The ONS has revealed a wage growth of 2.9pc in the 12 months to March, representing an acceleration from 2.8pc in February, and comes at a time of falling inflation. Price rises slowed to 2.5pc in March, so a 2.9pc increase in regular pay – which excludes bonuses – would mean the typical worker’s standard of living is on the up for a second consecutive month.
“We expect a further rise to 2.9pc,” said economist George Buckley at Nomura. “This improving real earnings picture should support the consumer – a key reason why we think the [economic] data will improve through the summer months.”

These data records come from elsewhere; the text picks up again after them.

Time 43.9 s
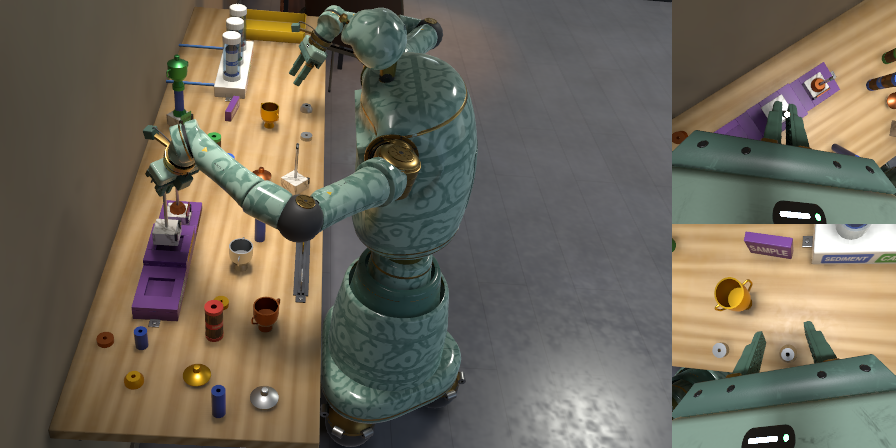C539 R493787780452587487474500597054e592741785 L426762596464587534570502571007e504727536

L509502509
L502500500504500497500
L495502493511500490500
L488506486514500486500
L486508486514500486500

One of the factors contributing to wage growth is that more workers are changing roles by moving from one job to another, a statistic which the Bank of England monitors closely as an indicator of wage growth, as it is often traditionally a reliable way for people to gain a substantial pay rise.
In the final three months of 2018 – the latest data which is currently available – 2.6pc of people in employment moved to another job, the highest level since 2008.

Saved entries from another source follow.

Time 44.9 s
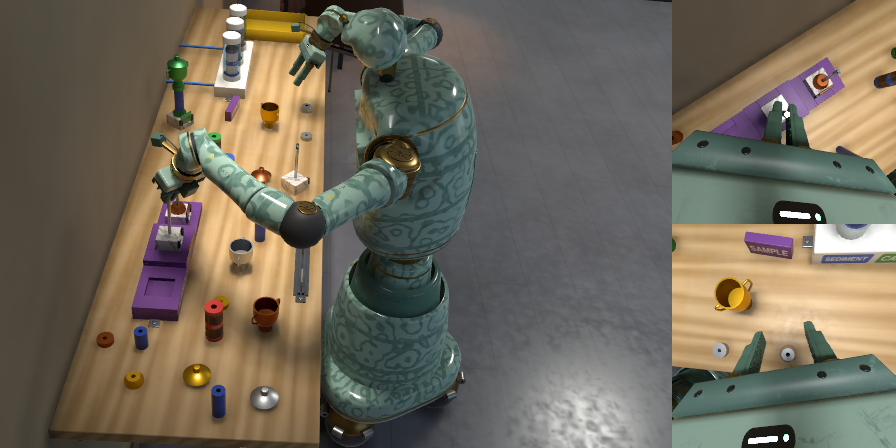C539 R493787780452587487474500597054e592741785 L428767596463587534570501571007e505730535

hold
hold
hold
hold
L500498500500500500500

“Unemployment has fallen back significantly and churn in the labour market has recovered, with the proportion of people moving from one job to another now around its pre-crisis rate,” said the Bank of England in its Inflation Report.
“That suggests some recovery in confidence among employees in their labour market prospects.
“As a result, businesses have needed to raise wages for new recruits in order to attract staff.”
The Bank’s economists expect pay growth to hover around 2.75pc for the rest of 2018. In 2019 this figure should rise to 3.25pc, then on to 3.5pc in 2020.